The Chicagoland Observatory for Underground Particle Physics (COUPP) has tightened constraints on the spin-dependent properties of the weakly interacting massive particles (WIMPs) that are candidates for dark matter. At the same time, the Cryogenic Dark Matter Search (CDMS) has announced results that set the world’s best constraints on the spin-independent properties of dark-matter candidates.
The COUPP experiment is an intriguing new application of the bubble chamber technique, located 100 m underground in the tunnel for the Neutrinos at the Main Injector project at Fermilab. It uses a small quartz vessel at room temperature filled with 1.5 kg of superheated iodotrifluoromethane (CF3I), a refrigerant that is often used in fire extinguishers. Two effects reveal the formation of bubbles in the chamber: the sound and pressure rise caused by their growth, and the changes in their appearance monitored by two CCD cameras. Once they reach a millimetre or so in size, they trigger the system to record photographs of the chamber. The chamber then goes through a cycle of compression and decompression to bring it back to a bubble-free, superheated state.

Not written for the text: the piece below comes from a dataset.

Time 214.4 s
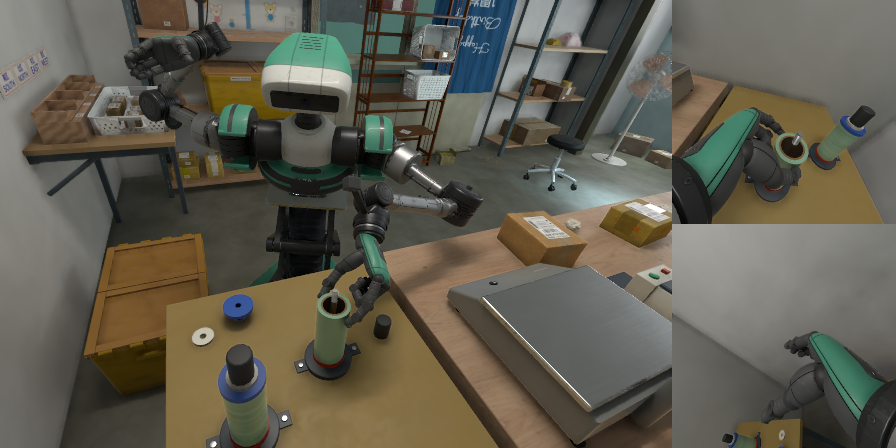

The innovative detector offers several advantages in the search for WIMPs, the most important being that the superheated liquid can be tuned to respond only to particles with large stopping power. This means that it can be set up in such a way that muons, gamma-rays, X-rays, and other kinds of common background, deposit too little energy to form bubbles. When the detector is searching for WIMPs, the threshold for bubble nucleation is typically above 50 keV/μm.
The team operated the chamber continuously from December 2005 to December 2006, with around 100 s between expansions. Although the chamber is only a prototype, the first results from COUPP, combined with the findings of other dark-matter searches, contradict the claims for the observation of WIMPs by the Dark Matter experiment (DAMA) in Italy. Previous experiments had already constrained the possibility that the DAMA observations result from dark-matter, spin-independent interactions and COUPP has now ruled out the last region of parameter space allowed for a spin-dependent explanation (Behnke et al. 2008). If the DAMA result had been due to spin-dependent WIMPs, then COUPP should have found hundreds of examples, but instead it found none above background.
The COUPP team now aims to improve the sensitivity of the experiment by increasing the amount of liquid in the detector from 1 l to 30 l, and it expects to start testing the larger chamber soon. The experiment could move to a deeper tunnel to reduce the background from cosmic radiation even further.
Meanwhile, the CDMS collaboration announced the world’s most stringent limits on how often dark-matter particles interact with ordinary matter and on how heavy they are, in particular in the theoretically favoured mass range of more than 40 times the proton mass. The CDMS experiment, situated in the Soudan Underground Laboratory, Minnesota, is now running with all of its detectors – 19 germanium detectors of 250 g each and 11 silicon detectors of 100 g. The detectors operate at 50 mK and each consists of a disc some 7.5 cm in diameter and 1 cm thick.
The new results, announced at the Dark Matter 2008 conference in Marina del Ray, California, are based on the analysis of data collected from 15 germanium detectors between October 2006 and July 2007 (Ahmed et al. 2008). The analysis resulted in no dark-matter events and excludes the parameter space for WIMPs with masses above 42 GeV/c2.